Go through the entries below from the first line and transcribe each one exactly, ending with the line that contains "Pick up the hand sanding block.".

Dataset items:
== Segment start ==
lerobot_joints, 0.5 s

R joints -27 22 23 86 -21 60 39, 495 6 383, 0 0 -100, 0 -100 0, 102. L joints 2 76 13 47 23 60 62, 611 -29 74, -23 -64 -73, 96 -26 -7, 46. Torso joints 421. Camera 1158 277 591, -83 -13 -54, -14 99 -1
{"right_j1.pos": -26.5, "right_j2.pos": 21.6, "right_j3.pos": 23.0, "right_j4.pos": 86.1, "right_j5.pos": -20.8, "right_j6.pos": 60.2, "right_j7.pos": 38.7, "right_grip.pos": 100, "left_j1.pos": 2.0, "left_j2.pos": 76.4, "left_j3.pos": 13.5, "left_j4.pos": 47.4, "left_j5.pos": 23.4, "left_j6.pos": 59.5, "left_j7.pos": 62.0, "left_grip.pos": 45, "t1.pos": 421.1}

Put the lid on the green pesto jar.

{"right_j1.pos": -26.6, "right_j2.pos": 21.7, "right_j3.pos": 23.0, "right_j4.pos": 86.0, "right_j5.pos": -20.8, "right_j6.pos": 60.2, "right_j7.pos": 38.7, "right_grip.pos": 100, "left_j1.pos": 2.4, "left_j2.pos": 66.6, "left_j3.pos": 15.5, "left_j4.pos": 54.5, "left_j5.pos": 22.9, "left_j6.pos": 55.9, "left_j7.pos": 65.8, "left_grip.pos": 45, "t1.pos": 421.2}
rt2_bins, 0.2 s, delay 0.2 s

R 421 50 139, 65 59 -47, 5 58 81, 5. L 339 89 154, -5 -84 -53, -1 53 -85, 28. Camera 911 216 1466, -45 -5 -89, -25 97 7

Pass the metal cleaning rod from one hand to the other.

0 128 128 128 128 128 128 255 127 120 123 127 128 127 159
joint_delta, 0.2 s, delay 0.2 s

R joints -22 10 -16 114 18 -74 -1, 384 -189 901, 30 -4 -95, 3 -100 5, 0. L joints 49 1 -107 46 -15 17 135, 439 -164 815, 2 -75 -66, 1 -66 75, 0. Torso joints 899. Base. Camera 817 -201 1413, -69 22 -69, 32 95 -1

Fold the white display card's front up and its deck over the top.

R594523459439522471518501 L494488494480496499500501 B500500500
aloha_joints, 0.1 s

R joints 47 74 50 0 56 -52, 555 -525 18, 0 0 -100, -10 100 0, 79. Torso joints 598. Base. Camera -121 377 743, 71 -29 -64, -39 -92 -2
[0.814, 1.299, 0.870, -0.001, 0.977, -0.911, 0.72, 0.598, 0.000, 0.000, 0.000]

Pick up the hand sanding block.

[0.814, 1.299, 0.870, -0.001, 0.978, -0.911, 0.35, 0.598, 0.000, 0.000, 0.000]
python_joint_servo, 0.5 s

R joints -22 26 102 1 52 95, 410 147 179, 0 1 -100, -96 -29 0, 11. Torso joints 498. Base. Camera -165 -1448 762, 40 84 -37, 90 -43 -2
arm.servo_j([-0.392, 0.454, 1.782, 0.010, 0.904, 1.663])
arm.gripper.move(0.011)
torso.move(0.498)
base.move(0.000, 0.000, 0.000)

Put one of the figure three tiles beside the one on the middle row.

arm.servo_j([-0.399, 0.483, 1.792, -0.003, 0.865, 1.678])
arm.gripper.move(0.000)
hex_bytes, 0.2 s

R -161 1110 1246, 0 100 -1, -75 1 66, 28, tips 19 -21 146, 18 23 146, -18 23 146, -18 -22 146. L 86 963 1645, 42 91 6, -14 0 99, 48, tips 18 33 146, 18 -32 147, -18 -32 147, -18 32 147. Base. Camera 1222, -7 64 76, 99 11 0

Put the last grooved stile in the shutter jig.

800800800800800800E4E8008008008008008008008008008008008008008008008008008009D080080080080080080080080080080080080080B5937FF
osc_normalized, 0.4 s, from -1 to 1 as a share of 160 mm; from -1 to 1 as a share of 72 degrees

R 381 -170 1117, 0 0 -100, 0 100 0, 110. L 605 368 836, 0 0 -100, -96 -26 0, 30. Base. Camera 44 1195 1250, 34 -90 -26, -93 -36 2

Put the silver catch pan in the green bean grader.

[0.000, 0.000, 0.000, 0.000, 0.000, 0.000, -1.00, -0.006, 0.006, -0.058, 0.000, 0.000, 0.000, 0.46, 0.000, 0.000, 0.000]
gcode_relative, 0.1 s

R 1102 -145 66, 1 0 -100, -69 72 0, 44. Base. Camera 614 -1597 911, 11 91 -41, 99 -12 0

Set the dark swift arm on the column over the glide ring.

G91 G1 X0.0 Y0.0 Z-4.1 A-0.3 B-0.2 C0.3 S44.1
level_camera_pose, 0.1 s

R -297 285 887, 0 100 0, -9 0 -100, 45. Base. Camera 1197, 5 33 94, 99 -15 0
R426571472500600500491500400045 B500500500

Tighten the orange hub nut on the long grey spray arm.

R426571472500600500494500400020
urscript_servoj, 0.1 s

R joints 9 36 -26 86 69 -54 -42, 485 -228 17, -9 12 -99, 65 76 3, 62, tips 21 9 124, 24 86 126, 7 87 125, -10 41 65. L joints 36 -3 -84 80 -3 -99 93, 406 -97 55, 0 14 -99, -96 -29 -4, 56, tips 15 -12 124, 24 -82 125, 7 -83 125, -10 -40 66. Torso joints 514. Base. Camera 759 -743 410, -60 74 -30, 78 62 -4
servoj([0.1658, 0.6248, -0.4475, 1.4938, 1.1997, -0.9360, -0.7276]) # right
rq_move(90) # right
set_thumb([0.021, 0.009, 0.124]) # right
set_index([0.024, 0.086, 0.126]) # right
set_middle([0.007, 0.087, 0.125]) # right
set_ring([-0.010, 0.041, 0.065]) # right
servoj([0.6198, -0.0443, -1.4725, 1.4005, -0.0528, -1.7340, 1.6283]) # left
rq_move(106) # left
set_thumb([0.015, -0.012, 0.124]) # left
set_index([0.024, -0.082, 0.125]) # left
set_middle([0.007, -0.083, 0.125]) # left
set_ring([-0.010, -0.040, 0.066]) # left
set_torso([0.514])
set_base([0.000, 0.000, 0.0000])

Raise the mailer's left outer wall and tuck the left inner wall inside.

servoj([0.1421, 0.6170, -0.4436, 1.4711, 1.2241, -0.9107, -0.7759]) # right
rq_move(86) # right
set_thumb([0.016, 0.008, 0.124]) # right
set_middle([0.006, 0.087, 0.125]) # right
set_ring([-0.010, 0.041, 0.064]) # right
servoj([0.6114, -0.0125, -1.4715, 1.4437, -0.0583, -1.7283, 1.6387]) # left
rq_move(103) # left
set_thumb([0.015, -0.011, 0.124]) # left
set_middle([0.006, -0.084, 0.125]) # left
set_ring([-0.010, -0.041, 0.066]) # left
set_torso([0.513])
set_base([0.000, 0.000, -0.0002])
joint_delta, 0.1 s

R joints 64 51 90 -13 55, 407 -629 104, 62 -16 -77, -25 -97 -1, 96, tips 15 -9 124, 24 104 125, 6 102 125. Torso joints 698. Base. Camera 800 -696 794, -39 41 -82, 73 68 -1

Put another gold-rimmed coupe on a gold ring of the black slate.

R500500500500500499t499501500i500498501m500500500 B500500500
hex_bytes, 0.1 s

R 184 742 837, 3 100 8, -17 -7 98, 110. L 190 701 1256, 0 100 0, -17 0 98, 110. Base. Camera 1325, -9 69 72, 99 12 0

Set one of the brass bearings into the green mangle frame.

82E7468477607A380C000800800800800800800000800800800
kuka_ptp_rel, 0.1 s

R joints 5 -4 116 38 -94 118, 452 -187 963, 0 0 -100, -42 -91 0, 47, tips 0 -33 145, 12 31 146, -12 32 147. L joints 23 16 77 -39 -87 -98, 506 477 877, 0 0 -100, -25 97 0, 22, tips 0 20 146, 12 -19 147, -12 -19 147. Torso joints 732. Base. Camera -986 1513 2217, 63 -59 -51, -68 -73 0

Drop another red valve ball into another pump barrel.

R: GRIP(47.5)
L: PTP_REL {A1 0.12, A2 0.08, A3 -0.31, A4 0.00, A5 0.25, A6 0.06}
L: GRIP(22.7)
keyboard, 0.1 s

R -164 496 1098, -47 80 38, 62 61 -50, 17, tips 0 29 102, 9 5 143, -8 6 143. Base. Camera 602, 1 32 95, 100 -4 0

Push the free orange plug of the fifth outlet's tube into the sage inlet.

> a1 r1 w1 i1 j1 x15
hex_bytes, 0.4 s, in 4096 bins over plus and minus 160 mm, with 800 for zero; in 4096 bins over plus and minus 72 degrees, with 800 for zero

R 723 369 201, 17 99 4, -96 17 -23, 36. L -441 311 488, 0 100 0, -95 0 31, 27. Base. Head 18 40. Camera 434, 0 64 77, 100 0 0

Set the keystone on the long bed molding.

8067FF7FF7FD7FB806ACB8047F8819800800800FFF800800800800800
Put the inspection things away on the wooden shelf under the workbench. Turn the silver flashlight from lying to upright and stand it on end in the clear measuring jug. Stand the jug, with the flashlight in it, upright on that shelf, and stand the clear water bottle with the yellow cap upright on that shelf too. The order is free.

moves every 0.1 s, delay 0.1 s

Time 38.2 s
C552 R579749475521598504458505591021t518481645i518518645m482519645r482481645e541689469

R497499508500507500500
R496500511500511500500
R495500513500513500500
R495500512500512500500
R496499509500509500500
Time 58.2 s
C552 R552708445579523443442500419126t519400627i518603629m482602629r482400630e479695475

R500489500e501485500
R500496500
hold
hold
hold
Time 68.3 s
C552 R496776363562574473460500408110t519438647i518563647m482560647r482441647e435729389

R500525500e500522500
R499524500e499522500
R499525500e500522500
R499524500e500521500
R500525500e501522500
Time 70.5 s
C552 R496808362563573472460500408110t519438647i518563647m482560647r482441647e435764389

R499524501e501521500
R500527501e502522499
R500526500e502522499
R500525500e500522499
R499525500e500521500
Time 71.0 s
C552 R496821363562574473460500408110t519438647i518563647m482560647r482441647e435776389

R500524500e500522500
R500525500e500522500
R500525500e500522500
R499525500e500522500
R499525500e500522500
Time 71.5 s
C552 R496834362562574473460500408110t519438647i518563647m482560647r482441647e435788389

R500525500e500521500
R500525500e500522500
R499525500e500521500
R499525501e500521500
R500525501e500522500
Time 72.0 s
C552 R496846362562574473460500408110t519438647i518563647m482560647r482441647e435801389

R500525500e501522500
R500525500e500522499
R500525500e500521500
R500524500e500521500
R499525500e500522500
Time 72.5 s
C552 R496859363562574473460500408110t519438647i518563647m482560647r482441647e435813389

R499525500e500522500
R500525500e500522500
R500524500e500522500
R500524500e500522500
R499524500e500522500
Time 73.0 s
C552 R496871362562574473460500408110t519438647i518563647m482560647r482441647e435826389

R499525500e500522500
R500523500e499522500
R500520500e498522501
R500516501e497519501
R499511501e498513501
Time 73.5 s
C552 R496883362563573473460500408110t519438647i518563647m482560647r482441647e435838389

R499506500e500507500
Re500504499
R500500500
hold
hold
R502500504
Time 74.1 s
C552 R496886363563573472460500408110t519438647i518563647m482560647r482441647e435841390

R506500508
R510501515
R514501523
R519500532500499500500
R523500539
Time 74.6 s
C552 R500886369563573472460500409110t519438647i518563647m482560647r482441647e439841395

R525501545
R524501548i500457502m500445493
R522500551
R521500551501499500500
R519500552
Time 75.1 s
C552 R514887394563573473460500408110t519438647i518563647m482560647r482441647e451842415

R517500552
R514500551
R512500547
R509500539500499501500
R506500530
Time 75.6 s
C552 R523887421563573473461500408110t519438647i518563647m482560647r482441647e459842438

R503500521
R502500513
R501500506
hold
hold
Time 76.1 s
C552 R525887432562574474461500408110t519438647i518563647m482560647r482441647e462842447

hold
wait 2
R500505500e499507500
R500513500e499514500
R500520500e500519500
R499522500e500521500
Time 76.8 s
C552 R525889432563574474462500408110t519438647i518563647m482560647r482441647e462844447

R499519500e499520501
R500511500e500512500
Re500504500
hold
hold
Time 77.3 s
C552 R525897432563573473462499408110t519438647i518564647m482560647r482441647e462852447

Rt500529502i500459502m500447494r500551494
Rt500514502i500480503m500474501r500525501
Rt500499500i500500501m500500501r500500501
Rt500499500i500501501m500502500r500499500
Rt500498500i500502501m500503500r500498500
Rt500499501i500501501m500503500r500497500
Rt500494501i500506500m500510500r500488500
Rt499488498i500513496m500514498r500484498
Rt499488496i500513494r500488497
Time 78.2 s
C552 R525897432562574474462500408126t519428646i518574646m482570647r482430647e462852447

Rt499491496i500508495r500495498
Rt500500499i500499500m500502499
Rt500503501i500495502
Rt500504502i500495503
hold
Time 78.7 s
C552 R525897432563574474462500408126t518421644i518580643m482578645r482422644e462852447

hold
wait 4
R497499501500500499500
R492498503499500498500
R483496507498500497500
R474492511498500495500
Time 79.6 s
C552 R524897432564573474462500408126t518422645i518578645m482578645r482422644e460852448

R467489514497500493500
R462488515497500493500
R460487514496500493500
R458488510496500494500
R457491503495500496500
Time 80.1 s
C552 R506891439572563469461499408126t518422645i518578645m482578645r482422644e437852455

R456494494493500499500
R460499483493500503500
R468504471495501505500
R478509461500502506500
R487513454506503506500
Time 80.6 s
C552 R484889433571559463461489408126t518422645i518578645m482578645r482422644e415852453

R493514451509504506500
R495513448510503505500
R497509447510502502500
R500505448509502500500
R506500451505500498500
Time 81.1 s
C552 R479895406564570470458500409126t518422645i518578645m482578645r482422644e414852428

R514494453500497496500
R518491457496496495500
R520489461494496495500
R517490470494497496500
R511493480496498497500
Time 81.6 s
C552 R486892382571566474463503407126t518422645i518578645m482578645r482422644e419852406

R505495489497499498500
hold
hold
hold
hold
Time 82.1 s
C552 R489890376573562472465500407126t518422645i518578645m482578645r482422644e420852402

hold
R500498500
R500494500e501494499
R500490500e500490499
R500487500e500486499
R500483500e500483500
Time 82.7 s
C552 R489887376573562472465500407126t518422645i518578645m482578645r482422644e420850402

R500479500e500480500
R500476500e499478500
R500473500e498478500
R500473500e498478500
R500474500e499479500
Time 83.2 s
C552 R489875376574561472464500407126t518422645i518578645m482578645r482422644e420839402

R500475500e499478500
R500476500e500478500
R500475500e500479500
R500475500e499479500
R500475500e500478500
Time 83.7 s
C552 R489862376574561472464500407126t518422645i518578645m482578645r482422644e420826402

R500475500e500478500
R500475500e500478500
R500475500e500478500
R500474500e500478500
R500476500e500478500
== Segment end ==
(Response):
lerobot_joints, 0.5 s

R joints -27 22 23 86 -21 60 39, 495 6 383, 0 0 -100, 0 -100 0, 102. L joints 2 76 13 47 23 60 62, 611 -29 74, -23 -64 -73, 96 -26 -7, 46. Torso joints 421. Camera 1158 277 591, -83 -13 -54, -14 99 -1
{"right_j1.pos": -26.5, "right_j2.pos": 21.6, "right_j3.pos": 23.0, "right_j4.pos": 86.1, "right_j5.pos": -20.8, "right_j6.pos": 60.2, "right_j7.pos": 38.7, "right_grip.pos": 100, "left_j1.pos": 2.0, "left_j2.pos": 76.4, "left_j3.pos": 13.5, "left_j4.pos": 47.4, "left_j5.pos": 23.4, "left_j6.pos": 59.5, "left_j7.pos": 62.0, "left_grip.pos": 45, "t1.pos": 421.1}

Put the lid on the green pesto jar.

{"right_j1.pos": -26.6, "right_j2.pos": 21.7, "right_j3.pos": 23.0, "right_j4.pos": 86.0, "right_j5.pos": -20.8, "right_j6.pos": 60.2, "right_j7.pos": 38.7, "right_grip.pos": 100, "left_j1.pos": 2.4, "left_j2.pos": 66.6, "left_j3.pos": 15.5, "left_j4.pos": 54.5, "left_j5.pos": 22.9, "left_j6.pos": 55.9, "left_j7.pos": 65.8, "left_grip.pos": 45, "t1.pos": 421.2}
rt2_bins, 0.2 s, delay 0.2 s

R 421 50 139, 65 59 -47, 5 58 81, 5. L 339 89 154, -5 -84 -53, -1 53 -85, 28. Camera 911 216 1466, -45 -5 -89, -25 97 7

Pass the metal cleaning rod from one hand to the other.

0 128 128 128 128 128 128 255 127 120 123 127 128 127 159
joint_delta, 0.2 s, delay 0.2 s

R joints -22 10 -16 114 18 -74 -1, 384 -189 901, 30 -4 -95, 3 -100 5, 0. L joints 49 1 -107 46 -15 17 135, 439 -164 815, 2 -75 -66, 1 -66 75, 0. Torso joints 899. Base. Camera 817 -201 1413, -69 22 -69, 32 95 -1

Fold the white display card's front up and its deck over the top.

R594523459439522471518501 L494488494480496499500501 B500500500
aloha_joints, 0.1 s

R joints 47 74 50 0 56 -52, 555 -525 18, 0 0 -100, -10 100 0, 79. Torso joints 598. Base. Camera -121 377 743, 71 -29 -64, -39 -92 -2
[0.814, 1.299, 0.870, -0.001, 0.977, -0.911, 0.72, 0.598, 0.000, 0.000, 0.000]

Pick up the hand sanding block.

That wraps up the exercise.